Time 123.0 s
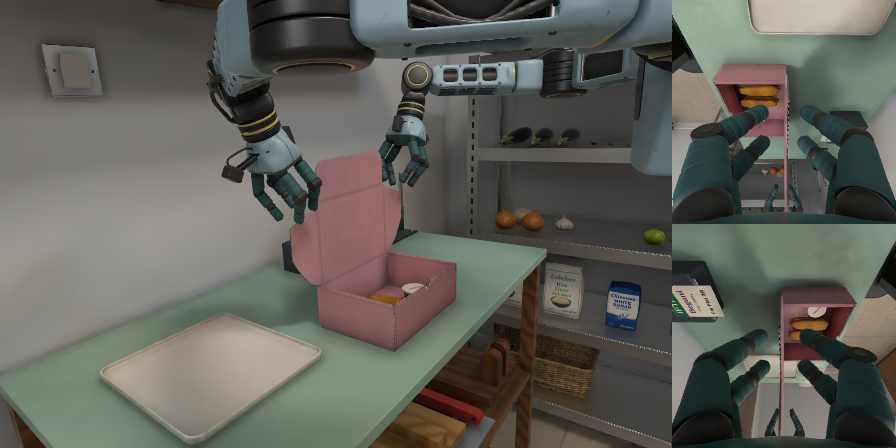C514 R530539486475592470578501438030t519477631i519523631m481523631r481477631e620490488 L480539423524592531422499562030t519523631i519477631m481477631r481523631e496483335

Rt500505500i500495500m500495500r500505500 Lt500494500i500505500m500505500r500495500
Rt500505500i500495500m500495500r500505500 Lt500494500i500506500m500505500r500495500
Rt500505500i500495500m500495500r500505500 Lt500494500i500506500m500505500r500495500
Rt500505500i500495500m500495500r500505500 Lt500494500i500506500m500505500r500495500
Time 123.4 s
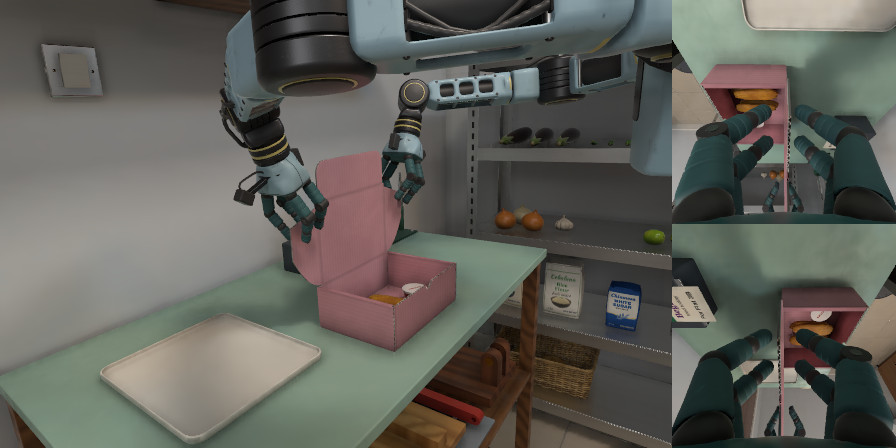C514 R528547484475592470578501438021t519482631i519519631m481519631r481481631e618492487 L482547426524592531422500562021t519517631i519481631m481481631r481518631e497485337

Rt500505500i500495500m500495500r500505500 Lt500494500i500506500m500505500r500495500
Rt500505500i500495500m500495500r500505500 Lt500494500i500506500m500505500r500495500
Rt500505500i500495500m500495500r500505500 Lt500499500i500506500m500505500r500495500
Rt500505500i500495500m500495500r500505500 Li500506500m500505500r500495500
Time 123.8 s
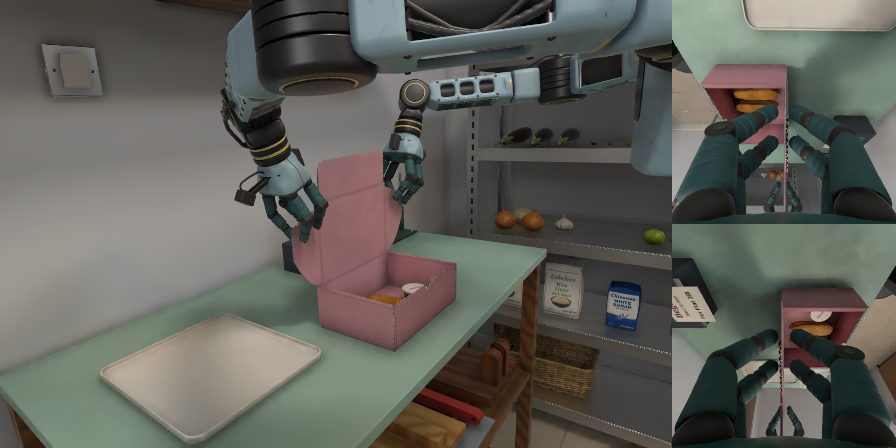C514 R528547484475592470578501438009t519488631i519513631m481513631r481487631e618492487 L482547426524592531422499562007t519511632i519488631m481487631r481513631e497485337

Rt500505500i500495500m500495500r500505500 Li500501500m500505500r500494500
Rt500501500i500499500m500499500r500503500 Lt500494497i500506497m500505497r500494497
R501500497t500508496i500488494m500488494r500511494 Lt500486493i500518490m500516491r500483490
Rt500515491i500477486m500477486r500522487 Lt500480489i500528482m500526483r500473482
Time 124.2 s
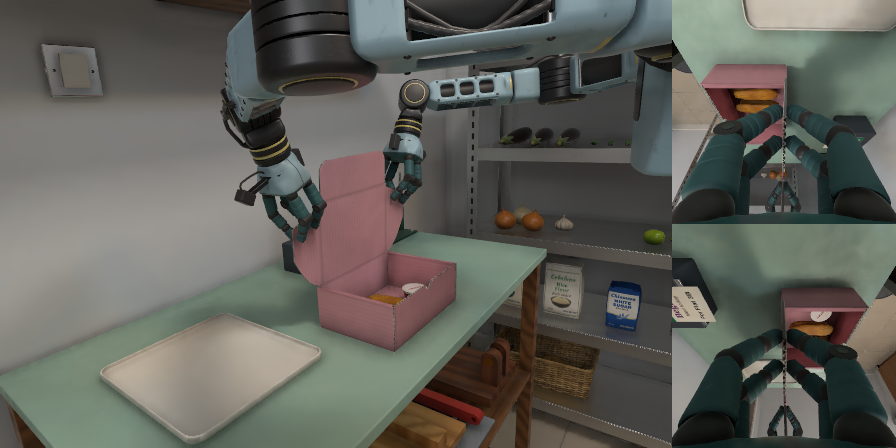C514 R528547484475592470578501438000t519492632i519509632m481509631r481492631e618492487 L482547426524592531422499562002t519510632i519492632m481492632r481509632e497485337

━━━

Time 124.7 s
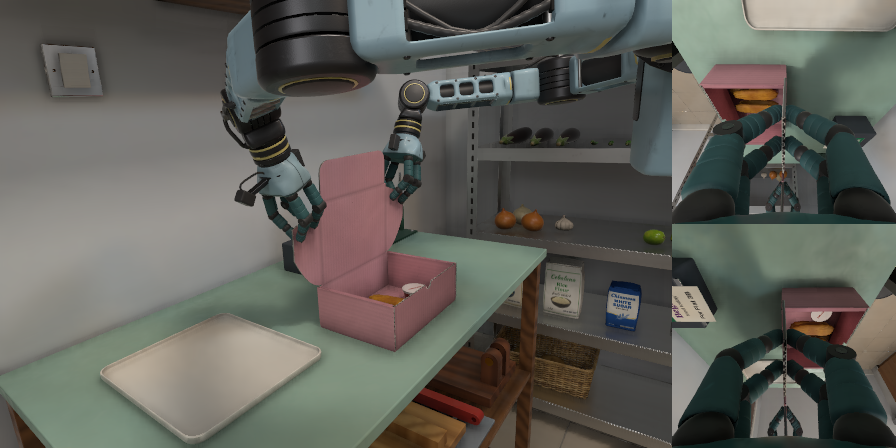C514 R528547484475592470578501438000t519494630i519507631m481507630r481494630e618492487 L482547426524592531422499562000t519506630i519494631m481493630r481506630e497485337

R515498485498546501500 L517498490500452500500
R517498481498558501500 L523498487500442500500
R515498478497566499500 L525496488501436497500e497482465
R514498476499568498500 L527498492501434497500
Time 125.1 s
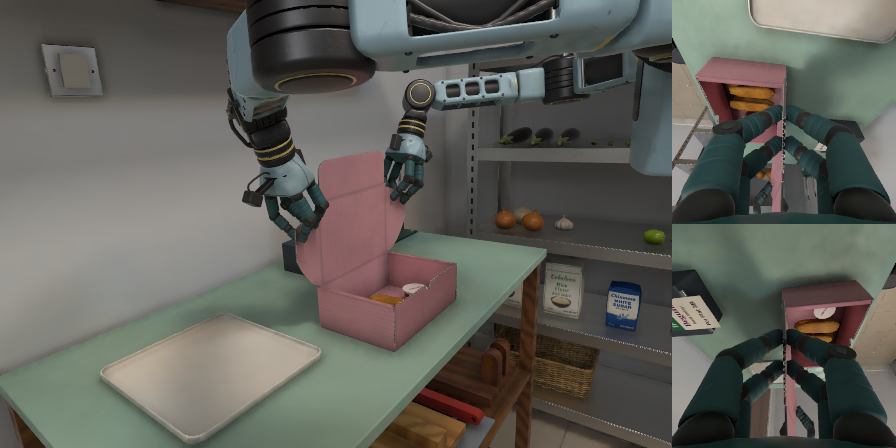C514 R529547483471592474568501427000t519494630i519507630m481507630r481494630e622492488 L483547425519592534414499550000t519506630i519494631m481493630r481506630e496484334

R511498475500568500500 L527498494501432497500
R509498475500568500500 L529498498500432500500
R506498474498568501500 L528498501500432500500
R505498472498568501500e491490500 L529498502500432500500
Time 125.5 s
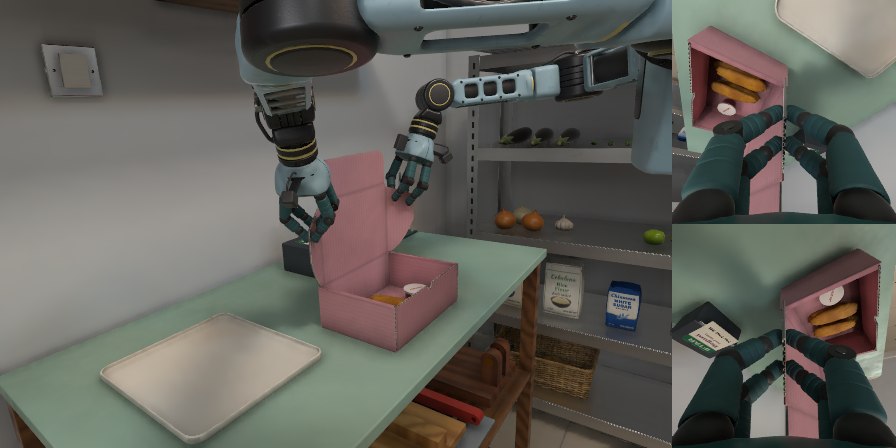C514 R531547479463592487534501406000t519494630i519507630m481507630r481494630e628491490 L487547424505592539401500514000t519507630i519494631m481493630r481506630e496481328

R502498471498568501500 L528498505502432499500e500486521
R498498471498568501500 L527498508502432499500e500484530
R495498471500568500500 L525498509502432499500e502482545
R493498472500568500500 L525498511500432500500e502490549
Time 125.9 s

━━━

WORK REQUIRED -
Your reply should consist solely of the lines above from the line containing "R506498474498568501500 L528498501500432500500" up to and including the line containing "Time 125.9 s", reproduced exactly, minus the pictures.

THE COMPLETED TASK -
R506498474498568501500 L528498501500432500500
R505498472498568501500e491490500 L529498502500432500500
Time 125.5 s
C514 R531547479463592487534501406000t519494630i519507630m481507630r481494630e628491490 L487547424505592539401500514000t519507630i519494631m481493630r481506630e496481328

R502498471498568501500 L528498505502432499500e500486521
R498498471498568501500 L527498508502432499500e500484530
R495498471500568500500 L525498509502432499500e502482545
R493498472500568500500 L525498511500432500500e502490549
Time 125.9 s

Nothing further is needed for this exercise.